Vintage photograph of bride in her wedding dress. Used as inspiration for Mrs. Carrie Gilbert, bride of Pastor Kenneth Gilbert.

Pastor Kenneth Gilbert, who has played many minor roles throughout the Holidays in Mountain Home Series. Everything’s right but the hat. Gilbert is more of a dark bowler man.

I was pleased to give Rocky and Felicity (Cartwright) Gideon cameo roles in Unmistakably Yours. Just little pieces, a few lines (like they had in The Gunsmith’s Bride), as this couple’s story in Courting Miss Cartwright still lingers with me. Don’t tell Mrs. Ann Abbott, but I quite prefer Mrs. Felicity Gideon‘s company.

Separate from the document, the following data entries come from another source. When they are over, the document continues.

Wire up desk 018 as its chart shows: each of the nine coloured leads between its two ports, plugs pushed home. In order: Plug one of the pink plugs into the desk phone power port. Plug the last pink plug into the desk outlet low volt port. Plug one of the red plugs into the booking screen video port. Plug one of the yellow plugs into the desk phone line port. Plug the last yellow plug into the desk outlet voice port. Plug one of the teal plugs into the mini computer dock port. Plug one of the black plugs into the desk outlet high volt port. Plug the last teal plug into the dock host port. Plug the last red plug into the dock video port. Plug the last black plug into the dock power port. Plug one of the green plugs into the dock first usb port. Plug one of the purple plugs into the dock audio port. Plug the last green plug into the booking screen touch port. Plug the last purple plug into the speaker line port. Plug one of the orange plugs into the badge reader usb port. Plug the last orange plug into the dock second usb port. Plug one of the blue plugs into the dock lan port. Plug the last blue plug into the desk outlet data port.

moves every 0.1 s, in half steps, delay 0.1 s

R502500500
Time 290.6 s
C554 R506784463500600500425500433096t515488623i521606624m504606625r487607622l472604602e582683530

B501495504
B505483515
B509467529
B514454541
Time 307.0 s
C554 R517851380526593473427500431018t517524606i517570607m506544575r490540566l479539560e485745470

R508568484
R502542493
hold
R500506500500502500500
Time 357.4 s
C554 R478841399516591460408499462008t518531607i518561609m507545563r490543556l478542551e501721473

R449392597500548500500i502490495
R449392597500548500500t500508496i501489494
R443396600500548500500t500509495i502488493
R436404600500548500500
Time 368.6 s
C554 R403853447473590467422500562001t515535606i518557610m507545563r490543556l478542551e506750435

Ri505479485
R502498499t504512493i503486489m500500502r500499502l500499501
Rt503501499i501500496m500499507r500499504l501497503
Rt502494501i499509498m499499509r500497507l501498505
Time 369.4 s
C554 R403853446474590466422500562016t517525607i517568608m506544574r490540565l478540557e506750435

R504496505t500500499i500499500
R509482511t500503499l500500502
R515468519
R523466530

Rocky Gideon and his wife, Mrs. Felicity (Cartwright) Gideon, from the cover of Courting Miss Cartwright.

Quiet, unassuming Miss Harriet McCormick (whom you’ve met long before Unmistakably Yours, but she won’t remind you) thought she’d get by without an introduction. She’d rather quietly keep the Tea Room running smoothly. She needn’t be in the center of conversation.

This Alamy.com (copyrighted) image served as a point of inspiration for Miss Harriet MCormick (known by some as Spinster McCormick). Note the same stylish hairdo as worn by Miss Ina Dimond.

One more female matron of Mountain Home, then I’ll leave my photographic inspiration for another time. Remember Bab? Babette Terrell (with her husband Arch) lives next door to the Hudson family (the gunsmiths), where she and her husband were tending the garden (and a wet grandson) one day and met their new neighbor (George Hudson‘s conspicuous mail-order bride in The Gunsmith’s Bride). Bab makes insecure (and obnoxious) Zylphia “Zee” Speare Hudson feel wonderful about herself, hence Bab becomes a dear friend of Zee’s.

Victorian photograph used for inspiration of character Babette “Bab” Terrell, next-door neighbor and friend of Zylphia Hudson.

Speaking of Zee Hudson, we can’t leave her out. The woman can hold a grudge through the ages. Allow me to introduce Mrs. George Hudson (Zylphia). She won George’s heart through letters, and came to Mountain Home as his bride-to-be, and no matter what that Ina Dimond has to say, George W. Hudson always loved her, Zylphia. First, last, and always.

Victorian cabinet card photograph, used as inspiration for Zylphia Speare Hudson, “Zee” to her closest friends.